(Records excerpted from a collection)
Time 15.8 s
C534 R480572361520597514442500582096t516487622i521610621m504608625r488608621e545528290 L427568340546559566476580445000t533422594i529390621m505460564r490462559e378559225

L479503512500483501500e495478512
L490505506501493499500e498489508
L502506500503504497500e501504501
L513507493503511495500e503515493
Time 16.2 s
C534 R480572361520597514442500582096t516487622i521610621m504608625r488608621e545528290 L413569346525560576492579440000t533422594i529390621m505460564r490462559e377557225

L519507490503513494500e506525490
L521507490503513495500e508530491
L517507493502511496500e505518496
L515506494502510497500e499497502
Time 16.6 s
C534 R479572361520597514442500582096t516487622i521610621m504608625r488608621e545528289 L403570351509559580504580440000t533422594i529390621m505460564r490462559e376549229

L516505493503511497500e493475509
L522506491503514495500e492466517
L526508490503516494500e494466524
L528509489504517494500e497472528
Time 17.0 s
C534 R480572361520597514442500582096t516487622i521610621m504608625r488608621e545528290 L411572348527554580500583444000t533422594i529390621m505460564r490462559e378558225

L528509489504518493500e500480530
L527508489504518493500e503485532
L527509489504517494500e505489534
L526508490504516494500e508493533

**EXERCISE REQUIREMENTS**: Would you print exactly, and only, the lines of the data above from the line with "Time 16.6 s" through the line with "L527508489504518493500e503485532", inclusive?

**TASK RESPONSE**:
Time 16.6 s
C534 R479572361520597514442500582096t516487622i521610621m504608625r488608621e545528289 L403570351509559580504580440000t533422594i529390621m505460564r490462559e376549229

L516505493503511497500e493475509
L522506491503514495500e492466517
L526508490503516494500e494466524
L528509489504517494500e497472528
Time 17.0 s
C534 R480572361520597514442500582096t516487622i521610621m504608625r488608621e545528290 L411572348527554580500583444000t533422594i529390621m505460564r490462559e378558225

L528509489504518493500e500480530
L527508489504518493500e503485532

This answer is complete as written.